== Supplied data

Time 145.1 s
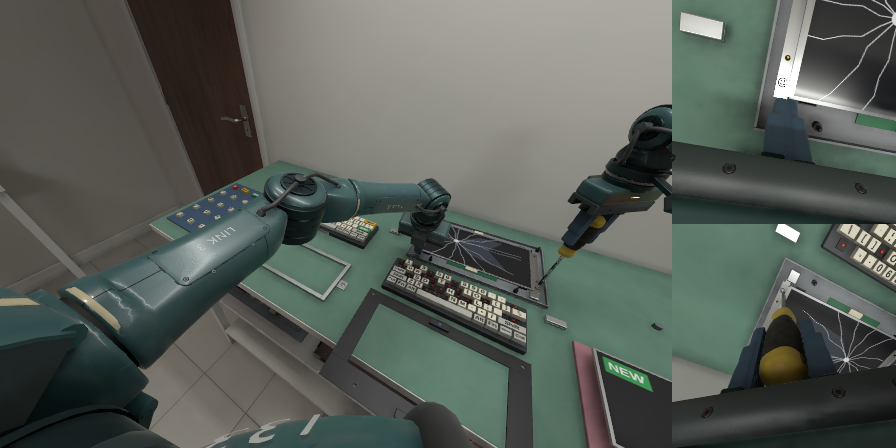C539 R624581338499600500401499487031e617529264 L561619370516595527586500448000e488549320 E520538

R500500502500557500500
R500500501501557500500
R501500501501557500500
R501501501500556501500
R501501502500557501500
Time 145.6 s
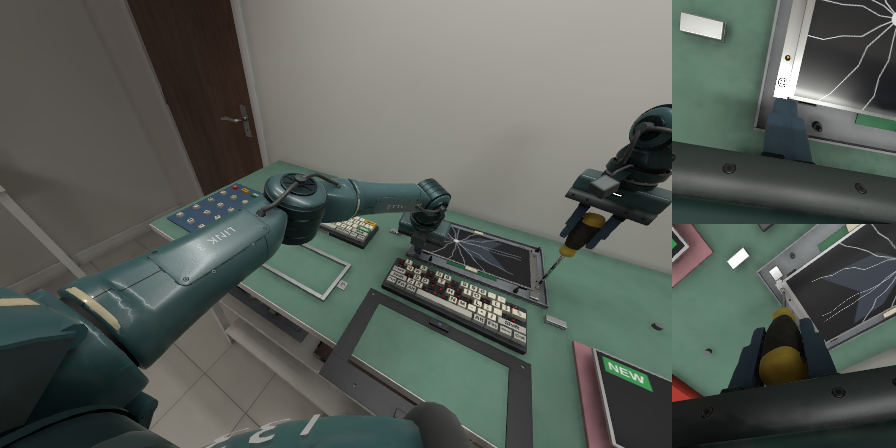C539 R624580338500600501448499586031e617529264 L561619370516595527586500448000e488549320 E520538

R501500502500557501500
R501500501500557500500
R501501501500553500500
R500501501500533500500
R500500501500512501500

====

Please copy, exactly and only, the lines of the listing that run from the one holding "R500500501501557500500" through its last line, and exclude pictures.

R500500501501557500500
R501500501501557500500
R501501501500556501500
R501501502500557501500
Time 145.6 s
C539 R624580338500600501448499586031e617529264 L561619370516595527586500448000e488549320 E520538

R501500502500557501500
R501500501500557500500
R501501501500553500500
R500501501500533500500
R500500501500512501500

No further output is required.